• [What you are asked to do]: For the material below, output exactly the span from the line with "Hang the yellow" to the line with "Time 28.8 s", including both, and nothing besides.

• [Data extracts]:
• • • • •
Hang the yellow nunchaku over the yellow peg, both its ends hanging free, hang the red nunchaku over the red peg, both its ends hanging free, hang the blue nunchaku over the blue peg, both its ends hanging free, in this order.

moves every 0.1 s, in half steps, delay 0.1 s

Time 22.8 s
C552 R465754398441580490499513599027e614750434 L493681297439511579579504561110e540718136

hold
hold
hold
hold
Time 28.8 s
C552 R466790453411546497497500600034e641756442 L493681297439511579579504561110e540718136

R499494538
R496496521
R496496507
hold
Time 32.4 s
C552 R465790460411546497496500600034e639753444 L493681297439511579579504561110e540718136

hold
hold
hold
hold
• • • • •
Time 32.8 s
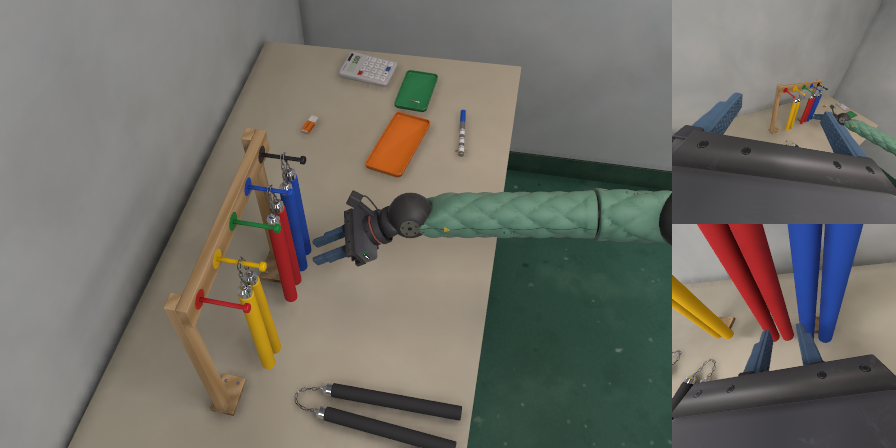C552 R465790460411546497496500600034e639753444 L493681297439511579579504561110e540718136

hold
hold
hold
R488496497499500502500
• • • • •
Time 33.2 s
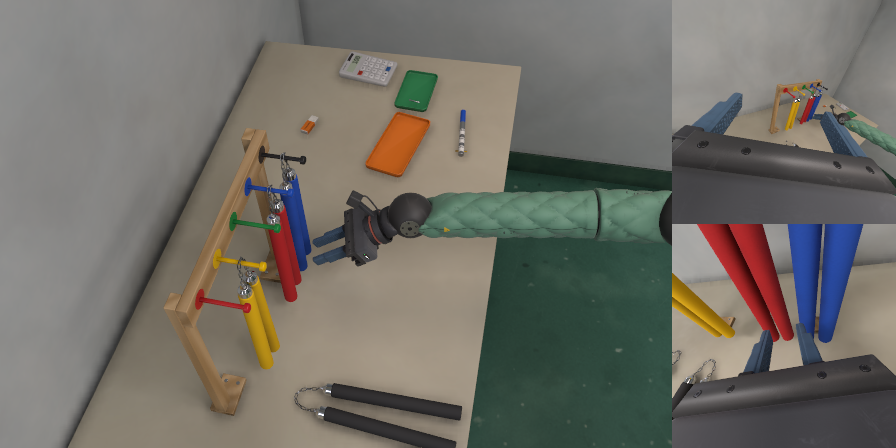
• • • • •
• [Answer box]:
Hang the yellow nunchaku over the yellow peg, both its ends hanging free, hang the red nunchaku over the red peg, both its ends hanging free, hang the blue nunchaku over the blue peg, both its ends hanging free, in this order.

moves every 0.1 s, in half steps, delay 0.1 s

Time 22.8 s
C552 R465754398441580490499513599027e614750434 L493681297439511579579504561110e540718136

hold
hold
hold
hold
Time 28.8 s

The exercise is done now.